The function below estimates the power of TOST while retaining key logic from our custom implementation tost_auto_var_equal():

  • Variance equality is checked via Levene’s test.
  • RLD sample size is capped at 1.5× the test group.
  • Pooled or conservative SD is used depending on variance assumption.
library(TOSTER)
library(car)
## Loading required package: carData
library(tibble)

power_tost_from_data <- function(group1, group2,
                                 margin_sd = 1.5,
                                 alpha = 0.05,
                                 var.equal = NULL) {
  n1 <- length(group1)
  n2 <- length(group2)

  mean1 <- mean(group1)
  mean2 <- mean(group2)
  var1 <- var(group1)
  var2 <- var(group2)
  delta <- mean1 - mean2  # raw difference

  # Variance equality check
  if (is.null(var.equal)) {
    df_test <- data.frame(value = c(group1, group2),
                          group = factor(rep(c("g1", "g2"), times = c(n1, n2))))
    p_var <- leveneTest(value ~ group, data = df_test)[1, "Pr(>F)"]
    var_equal <- p_var > 0.05
  } else {
    var_equal <- var.equal
    p_var <- NA
  }

  # Margin in raw units (absolute difference)
  ref_sd <- sd(group2)
  eqb_raw <- margin_sd * ref_sd  # ±1.5 SD (raw scale)
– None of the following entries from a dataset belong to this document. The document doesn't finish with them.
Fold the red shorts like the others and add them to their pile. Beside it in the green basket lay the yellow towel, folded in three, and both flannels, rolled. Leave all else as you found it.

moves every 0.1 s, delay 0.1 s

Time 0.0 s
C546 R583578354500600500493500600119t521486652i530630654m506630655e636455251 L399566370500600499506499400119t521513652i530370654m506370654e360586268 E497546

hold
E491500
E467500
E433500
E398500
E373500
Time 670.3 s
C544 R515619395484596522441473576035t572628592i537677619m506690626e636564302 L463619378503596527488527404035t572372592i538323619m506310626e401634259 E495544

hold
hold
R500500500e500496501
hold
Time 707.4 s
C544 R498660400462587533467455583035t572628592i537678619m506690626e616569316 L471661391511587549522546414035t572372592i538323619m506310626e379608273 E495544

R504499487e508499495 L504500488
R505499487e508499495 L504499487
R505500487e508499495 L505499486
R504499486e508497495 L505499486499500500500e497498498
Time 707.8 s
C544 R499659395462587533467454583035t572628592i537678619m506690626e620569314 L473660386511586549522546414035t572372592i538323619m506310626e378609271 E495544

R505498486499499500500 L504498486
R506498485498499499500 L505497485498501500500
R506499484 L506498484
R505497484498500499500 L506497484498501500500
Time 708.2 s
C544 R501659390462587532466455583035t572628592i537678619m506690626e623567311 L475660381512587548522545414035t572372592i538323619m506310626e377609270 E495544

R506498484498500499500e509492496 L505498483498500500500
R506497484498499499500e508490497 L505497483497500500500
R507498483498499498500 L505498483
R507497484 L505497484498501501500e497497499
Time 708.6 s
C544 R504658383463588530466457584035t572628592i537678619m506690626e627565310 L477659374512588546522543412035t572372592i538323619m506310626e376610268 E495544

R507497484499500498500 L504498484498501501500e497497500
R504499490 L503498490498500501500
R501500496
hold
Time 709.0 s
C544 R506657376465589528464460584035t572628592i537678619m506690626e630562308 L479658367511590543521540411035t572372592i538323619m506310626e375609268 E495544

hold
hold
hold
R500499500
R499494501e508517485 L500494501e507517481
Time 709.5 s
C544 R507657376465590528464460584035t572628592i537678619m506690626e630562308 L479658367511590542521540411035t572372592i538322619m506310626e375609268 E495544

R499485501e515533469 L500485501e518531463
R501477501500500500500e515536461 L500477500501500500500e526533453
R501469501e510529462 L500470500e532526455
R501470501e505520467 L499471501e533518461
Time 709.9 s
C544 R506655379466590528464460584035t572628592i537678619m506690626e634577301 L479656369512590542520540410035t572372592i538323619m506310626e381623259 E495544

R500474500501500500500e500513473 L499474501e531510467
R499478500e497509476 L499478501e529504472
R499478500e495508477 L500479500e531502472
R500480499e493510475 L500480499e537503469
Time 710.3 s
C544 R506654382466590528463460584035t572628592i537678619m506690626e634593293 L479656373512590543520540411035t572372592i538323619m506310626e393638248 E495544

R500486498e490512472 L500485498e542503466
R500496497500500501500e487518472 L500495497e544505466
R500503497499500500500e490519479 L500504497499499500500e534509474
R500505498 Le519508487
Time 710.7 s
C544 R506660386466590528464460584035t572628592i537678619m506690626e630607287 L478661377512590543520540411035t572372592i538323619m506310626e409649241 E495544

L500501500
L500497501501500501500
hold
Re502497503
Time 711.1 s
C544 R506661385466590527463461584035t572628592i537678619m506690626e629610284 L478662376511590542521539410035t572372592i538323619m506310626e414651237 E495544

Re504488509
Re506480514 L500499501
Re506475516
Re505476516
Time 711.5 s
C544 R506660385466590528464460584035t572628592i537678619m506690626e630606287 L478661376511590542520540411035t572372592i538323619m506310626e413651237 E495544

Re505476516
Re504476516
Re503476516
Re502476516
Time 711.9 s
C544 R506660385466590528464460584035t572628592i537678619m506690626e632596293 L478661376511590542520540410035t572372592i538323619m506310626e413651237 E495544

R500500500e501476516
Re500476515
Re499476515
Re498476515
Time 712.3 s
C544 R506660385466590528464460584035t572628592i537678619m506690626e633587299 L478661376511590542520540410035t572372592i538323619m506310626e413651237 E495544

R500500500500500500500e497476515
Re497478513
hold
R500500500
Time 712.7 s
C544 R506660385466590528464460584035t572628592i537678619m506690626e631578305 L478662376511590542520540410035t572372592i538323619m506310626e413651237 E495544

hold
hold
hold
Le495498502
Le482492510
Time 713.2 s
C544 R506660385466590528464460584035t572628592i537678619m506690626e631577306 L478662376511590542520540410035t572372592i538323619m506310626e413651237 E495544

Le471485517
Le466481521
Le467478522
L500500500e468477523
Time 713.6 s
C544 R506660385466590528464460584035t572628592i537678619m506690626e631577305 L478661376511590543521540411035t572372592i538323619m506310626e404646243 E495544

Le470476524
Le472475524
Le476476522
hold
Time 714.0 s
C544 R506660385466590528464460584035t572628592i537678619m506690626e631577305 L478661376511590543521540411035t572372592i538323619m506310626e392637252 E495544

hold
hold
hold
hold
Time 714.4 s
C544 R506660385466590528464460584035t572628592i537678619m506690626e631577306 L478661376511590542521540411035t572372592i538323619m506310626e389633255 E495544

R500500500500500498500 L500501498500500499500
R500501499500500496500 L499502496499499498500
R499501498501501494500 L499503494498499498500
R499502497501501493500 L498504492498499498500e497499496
  # Adjust RLD sample size (FDA guidance)
  n2_adj <- min(1.5 * n1, n2)

  # Harmonic mean sample size for power estimation
  n_adj <- 2 / (1 / n1 + 1 / n2_adj)

  # Pooled SD for power calculation
  if (var_equal) {
    pooled_sd <- sqrt(((n1 - 1)*var1 + (n2 - 1)*var2) / (n1 + n2 - 2))
  } else {
    pooled_sd <- sqrt((var1 + var2) / 2)  # conservative
  }

  # Power estimation via TOSTER on raw scale
  power_result <- power_t_TOST(
    n = n_adj,
    delta = delta,
    sd = pooled_sd,
    eqb = eqb_raw,
    alpha = alpha,
    type = "two.sample"
  )

  power_value <- power_result$power  # extract numeric

  tibble(
    mean_diff = round(delta, 4),
    pooled_sd = round(pooled_sd, 4),
    margin_raw = round(eqb_raw, 4),
    n1 = n1,
    n2_original = length(group2),
    n2_adj = round(n2_adj, 1),
    n_adj = round(n_adj, 1),
    var_equal = var_equal,
    variance_test_p = round(p_var, 4),
    variance_assumption = if (var_equal) {
      "Equal variance assumed (Levene’s test p > 0.05)"
    } else {
      "Unequal variance assumed (Levene’s test p <= 0.05, Welch’s df applied)"
    },
    power = round(power_value, 4)
  )
}

We now apply the function to our simulated data:

power_result <- power_tost_from_data(group_test, group_ref)

We can summarize the results using a helper function below:

summarize_power_result <- function(power_tost) {
  cat("=== Power evaluation Summary ===\n")
  cat("Power:", round(power_result$power, 3),  "\n")
  cat("Difference (delta):", round(power_result$mean_diff, 3), "\n")
  cat("Equivalence margin: ±", round(power_result$margin_raw, 3), "\n")
  cat("Variance assumtion:", power_result$variance_assumption, "\n" )
  if (power_result$power >= 0.8) {
  cat("Conclusion: The current sample size provides sufficient power (≥80%) to assess equivalence.\n")
} else {
  cat("Warning: Power is below 80%. Consider increasing the sample size to ensure reliable equivalence testing.\n")
}
}

Output Example

summarize_power_result(power_tost)
## === Power evaluation Summary ===
## Power: 0.996 
## Difference (delta): -0.593 
## Equivalence margin: ± 2.943 
## Variance assumtion: Equal variance assumed (Levene’s test p > 0.05) 
## Conclusion: The current sample size provides sufficient power (≥80%) to assess equivalence.

Conclusion

Based on the observed data:

  • The study shows a mean difference of –0.593, and a 90% confidence interval entirely within the ±1.5 SD margin.
  • The calculated power is 99.6%, well above the 80% threshold.
  • Variance equality was assumed based on Levene’s test.

Conclusion: The current sample size provides sufficient statistical power to assess equivalence with high confidence.